Restricting the sensitive accounts to using only hardened PAWs is a straightforward protection for these accounts that is both highly usable for administrators and very difficult for an adversary to defeat.
At StackTech4 this week there was a discussion about developer shadow IT, which is to say, within many corporate environments the standard IT offer doesn't meet developer needs, and they end up doing unofficial unmanaged builds and going "off-network" in order to do their job. However, one of my big concerns is that when developers do this, they take the machines on which they administer their systems as well, and now you have highly sensitive administrative actions being done away from a managed device.
This guidance is a good writeup of one way of managing administrative workstations that are specifically there for high value tasks such as managing your corporate AD. The simultaneous use options are also worth looking at, the Hyper-V user workstation within the PAW is a model that I've looked at before.
My only disappointment with this guidance is that the instructions at the end are all still written for users who don't do infrastructure as code, and this model won't work if your administrative tasks are done using automated tooling such as terraform or the like. I'd love to see any written up patterns of how people are managing this.
Joint report on publicly available hacking tools - NCSC Site
https://www.ncsc.gov.uk/joint-report
In it we highlight the use of five publicly-available tools, observed in recent cyber incidents around the world. To aid the work of network defenders and systems administrators, we also provide advice on limiting the effectiveness of these tools and detecting their use on a network.
This report, while nothing that we don't already know, is a good summary of the sorts of tools that attackers use in real compromises, day in and day out.
There's lots of good advice for the sorts of things to look for, but the consistent theme that I see in here is that all of these tools end up requiring command and control traffic that originates from the tool and goes back to the command server, either with outbound connections, often disguised, or with incoming HTTP POST commands.
Your IDS system should definitely be warning you if there are outgoing connections on a well known port that do not follow the expected protocol (i.e RDP traffic on port 53), or if you get incoming POST commands on a URL that has never had POSTdata before.
A Trove of Facebook Data Is a Spammer's Dream and Your Nightmare | WIRED
https://www.wired.com/story/facebook-hack-data-spammers/
The possibility that scammers were behind the theft, though, highlights the ways in which centralized data repositories like email accounts and social media profiles are potential gold mines for—and frequent targets of—phishers, spammers, and shady marketers.

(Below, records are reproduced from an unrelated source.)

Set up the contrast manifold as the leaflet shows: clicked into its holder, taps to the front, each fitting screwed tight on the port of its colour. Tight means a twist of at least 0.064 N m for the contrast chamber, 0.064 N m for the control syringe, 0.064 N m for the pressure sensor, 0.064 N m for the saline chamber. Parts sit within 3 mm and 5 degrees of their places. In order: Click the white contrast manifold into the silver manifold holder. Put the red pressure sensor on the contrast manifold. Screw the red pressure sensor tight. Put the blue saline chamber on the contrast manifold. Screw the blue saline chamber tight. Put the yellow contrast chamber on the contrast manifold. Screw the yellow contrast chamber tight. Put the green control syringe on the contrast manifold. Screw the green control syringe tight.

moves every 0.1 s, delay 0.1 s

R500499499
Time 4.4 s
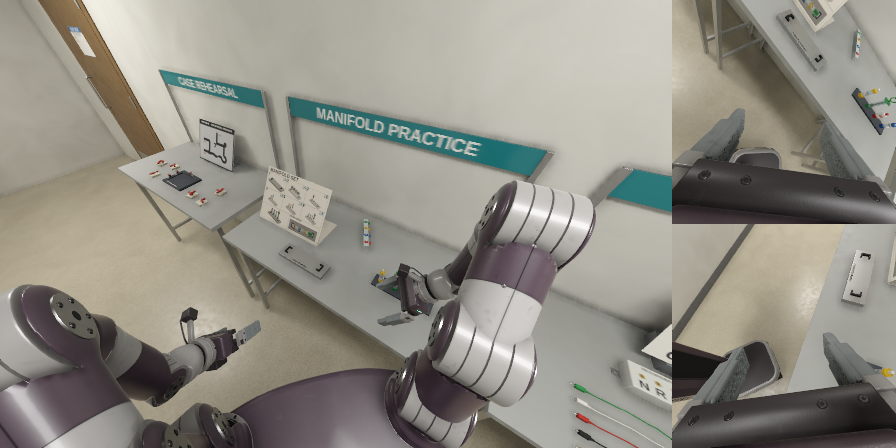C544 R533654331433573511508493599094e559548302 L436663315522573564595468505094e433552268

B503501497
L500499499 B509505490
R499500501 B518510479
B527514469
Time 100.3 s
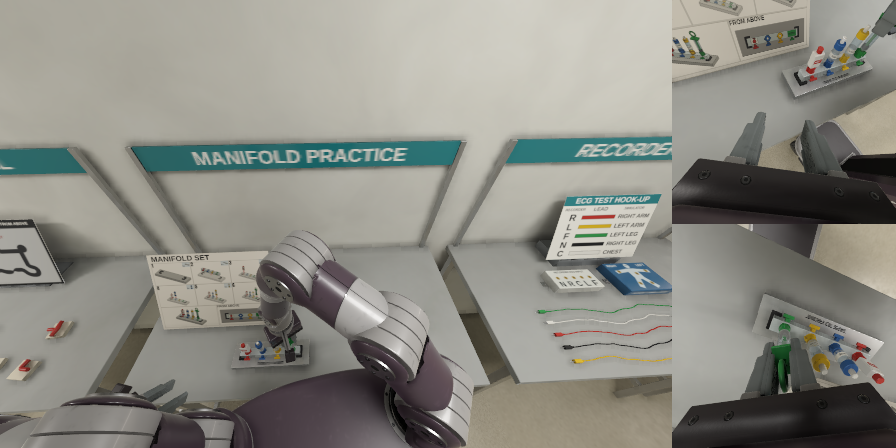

This facebook story gives and gives. But this is interesting to me because in cybersecurity, I've noticed an escalation in attribution. People want to blame "advanced persistent threats" and nation states for all kinds of attacks, and we feel self-important if we can say that we think we'll be the target of such attackers. But most attacks online are carried out by small groups with a financial motive. Hacking your javascript to mine monero or steal credit card numbers, or indeed, spammers seeking to have bigger and better databases to sell.